In an affidavit filed in court with the charges, the FBI said that Lisa Hawash had told them that her husband said he was going to China to look for business opportunities. But the FBI said that his telephone records showed no phone calls to China before he left. Mr. Coelho and other friends say that Mr. Hawash, like other Palestinians, might have reasons to be angry with Israel and the support it has received from the U.S. When Mr. Hawash was a child, his family was exiled for a time by Israel to Kuwait, the friends say. In recent months an Israeli tank has been stationed in front of Mr. Hawash's mother's house, often firing shells over her roof at Palestinian targets.

Nevertheless, he says he can't imagine Mr. Hawash engaging in violence. He says that as his friend became more religious, Mr. Coelho, a devout Catholic born in India, challenged him about whether Islam, with its requirement for jihad, or holy war, prescribed in the Koran, wasn't a violent religion. "He said actually 'no'," Mr. Coelho recalls. "He said the religion is about peace and charity."

Ms. Gregory, the Intel executive, recalls that when Mr. Hawash returned from making the pilgrimage to Mecca, he complained bitterly about fellow Muslims who he said had pushed and shoved as the pilgrims approached the holy places, in contravention of what he said was supposed to be the religion's spirit of peace and cooperation. "He told me that there was a whole class of people who didn't seem to understand what it was all about," she says.

Friends also say they find it hard to believe that Mr. Hawash would have accompanied the individuals charged in the earlier indictment. While the Portland Muslim community is small, estimated at from 7,000 to 10,000 individuals, and closely knit, the five defendants who allegedly set off to fight for the Taliban were people with menial jobs who associated with few people outside of the Muslim community, and weren't the type Mr. Hawash normally spent time with. They included a nurse's aid, a bagel-maker and someone who sold cellphones and taught physical education part time at a local Muslim school.
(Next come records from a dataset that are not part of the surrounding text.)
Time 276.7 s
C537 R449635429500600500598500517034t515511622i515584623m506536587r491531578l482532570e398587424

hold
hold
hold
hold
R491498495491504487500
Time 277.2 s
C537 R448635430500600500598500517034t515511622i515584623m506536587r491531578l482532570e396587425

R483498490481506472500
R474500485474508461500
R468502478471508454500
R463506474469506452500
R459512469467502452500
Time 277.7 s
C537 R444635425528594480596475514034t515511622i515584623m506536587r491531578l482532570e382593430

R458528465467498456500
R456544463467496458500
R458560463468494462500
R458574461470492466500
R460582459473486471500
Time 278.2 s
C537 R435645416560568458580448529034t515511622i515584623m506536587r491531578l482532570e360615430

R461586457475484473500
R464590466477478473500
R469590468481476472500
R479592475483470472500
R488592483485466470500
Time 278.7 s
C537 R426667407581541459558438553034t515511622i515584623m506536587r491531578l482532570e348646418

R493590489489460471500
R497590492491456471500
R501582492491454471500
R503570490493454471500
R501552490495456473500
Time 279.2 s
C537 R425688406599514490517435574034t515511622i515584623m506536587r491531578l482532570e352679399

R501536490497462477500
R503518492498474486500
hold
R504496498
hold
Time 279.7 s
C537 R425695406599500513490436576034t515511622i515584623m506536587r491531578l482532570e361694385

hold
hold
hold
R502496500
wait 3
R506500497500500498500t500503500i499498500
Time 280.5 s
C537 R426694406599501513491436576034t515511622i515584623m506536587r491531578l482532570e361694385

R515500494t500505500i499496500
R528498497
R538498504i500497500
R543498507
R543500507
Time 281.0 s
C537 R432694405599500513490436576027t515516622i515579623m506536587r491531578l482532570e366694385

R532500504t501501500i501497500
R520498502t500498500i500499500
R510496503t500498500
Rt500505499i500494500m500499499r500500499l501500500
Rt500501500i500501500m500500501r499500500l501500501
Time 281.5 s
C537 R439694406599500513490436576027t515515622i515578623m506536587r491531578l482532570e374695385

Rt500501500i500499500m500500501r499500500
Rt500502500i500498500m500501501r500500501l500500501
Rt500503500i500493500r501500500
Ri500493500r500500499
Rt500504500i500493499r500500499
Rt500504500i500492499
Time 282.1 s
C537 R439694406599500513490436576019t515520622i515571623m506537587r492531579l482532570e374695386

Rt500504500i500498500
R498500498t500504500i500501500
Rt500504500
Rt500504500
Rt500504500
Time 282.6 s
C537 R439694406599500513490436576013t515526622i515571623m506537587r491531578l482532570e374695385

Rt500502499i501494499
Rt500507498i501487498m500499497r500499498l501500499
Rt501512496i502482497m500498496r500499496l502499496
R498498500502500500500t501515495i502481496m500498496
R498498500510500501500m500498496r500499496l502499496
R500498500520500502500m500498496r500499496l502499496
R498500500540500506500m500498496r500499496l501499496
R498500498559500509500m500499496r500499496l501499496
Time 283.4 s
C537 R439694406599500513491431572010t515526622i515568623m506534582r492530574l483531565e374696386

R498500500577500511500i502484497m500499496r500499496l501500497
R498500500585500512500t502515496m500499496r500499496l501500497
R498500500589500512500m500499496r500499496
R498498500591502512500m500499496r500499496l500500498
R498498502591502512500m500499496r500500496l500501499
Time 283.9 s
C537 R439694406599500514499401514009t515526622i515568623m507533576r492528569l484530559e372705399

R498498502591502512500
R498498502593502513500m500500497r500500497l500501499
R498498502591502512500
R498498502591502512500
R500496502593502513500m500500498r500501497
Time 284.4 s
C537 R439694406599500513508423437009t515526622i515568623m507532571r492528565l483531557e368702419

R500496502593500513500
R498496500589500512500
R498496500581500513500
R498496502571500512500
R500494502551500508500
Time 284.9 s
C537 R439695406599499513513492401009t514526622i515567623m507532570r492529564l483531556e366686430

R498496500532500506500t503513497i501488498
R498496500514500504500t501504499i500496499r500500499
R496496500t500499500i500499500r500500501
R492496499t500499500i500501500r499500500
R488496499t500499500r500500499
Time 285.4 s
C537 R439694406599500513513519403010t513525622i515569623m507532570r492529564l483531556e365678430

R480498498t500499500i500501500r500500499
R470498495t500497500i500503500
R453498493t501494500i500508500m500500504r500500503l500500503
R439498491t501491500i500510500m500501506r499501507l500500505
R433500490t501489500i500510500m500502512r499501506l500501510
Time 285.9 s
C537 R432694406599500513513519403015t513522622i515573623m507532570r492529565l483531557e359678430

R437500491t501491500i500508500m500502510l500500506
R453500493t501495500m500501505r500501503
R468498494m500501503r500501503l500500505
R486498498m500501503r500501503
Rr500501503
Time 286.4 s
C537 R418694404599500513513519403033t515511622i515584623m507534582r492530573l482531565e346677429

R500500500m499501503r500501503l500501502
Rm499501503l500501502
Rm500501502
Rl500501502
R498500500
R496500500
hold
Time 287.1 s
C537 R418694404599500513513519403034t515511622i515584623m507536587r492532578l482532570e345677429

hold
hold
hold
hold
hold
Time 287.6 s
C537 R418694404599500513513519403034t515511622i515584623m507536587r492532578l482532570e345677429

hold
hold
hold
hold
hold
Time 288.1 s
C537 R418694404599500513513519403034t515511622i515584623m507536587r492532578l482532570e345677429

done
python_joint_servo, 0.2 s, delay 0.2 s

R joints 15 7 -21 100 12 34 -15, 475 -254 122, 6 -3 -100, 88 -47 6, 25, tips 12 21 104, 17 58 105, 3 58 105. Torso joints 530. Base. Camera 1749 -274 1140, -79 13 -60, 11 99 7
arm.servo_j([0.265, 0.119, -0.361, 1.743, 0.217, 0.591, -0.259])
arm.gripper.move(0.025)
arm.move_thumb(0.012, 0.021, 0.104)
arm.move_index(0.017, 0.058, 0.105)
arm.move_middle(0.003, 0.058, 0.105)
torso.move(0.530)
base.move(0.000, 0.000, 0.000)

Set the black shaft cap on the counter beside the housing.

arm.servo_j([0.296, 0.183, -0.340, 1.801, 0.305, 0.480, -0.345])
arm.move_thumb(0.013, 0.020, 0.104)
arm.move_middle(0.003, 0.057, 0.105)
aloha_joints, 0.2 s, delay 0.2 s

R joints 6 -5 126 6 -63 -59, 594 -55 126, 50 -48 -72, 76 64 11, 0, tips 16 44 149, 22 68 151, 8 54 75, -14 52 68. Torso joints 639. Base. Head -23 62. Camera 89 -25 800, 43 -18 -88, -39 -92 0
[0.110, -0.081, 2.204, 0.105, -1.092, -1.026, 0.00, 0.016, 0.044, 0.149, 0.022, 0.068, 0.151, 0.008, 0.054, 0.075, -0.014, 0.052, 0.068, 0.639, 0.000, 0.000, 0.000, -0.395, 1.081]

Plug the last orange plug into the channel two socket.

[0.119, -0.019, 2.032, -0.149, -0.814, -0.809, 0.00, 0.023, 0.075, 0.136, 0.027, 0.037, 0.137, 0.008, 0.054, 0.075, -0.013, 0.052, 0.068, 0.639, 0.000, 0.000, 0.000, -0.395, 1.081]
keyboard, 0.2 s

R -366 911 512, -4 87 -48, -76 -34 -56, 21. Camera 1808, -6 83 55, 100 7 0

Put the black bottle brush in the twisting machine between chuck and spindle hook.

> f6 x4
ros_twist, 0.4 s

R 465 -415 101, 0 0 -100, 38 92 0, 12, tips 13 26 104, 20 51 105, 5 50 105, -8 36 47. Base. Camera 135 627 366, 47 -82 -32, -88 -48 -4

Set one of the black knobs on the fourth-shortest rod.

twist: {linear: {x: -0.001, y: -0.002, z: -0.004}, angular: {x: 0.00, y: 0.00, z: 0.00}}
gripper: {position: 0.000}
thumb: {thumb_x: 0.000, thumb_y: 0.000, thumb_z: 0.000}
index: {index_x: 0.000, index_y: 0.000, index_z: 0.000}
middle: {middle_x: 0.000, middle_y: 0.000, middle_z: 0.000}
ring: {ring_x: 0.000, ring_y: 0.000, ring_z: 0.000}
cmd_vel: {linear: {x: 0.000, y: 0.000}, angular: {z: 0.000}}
But the FBI affidavit states that neighbors told FBI agents that they had seen several of the defendants in the Portland case at Mr. Hawash's house in the month or so before their alleged departure for China and that one of them had done yard work for the Hawash family. As with the detention of Mr. Hawash, the case against the Portland Six also has drawn criticism from civil libertarians and others who feel that the government has been overly zealous. When the six were arrested in October, Attorney General John Ashcroft called the event "a defining day in America's war against terrorism," and said that "a suspected terrorist cell within our borders" had been "neutralized." Evidence that has emerged so far, however, appears to give little support to the contention that the group was a real terrorist cell. Despite months of intensive surveillance of the defendants by the FBI before their arrests, no allegation has been made that they were plotting any violent action after they returned home from China. Justice Department spokesman Bryan Sierra said that the department views sleeper cells to be any group that "conspires to support terrorists," regardless of whether it was planning any violent action here.

The criminal complaint and lengthy affidavit in the Hawash case offer little actual evidence of what Mr. Hawash's intentions were. The sole exception is a partial transcript of a conversation recorded by a confidential FBI source with one of the other defendants in the case, Jeffrey Leon Battle. In it, Mr. Battle said a "Palestinian" who was "married to a white woman ... left with us to go fight."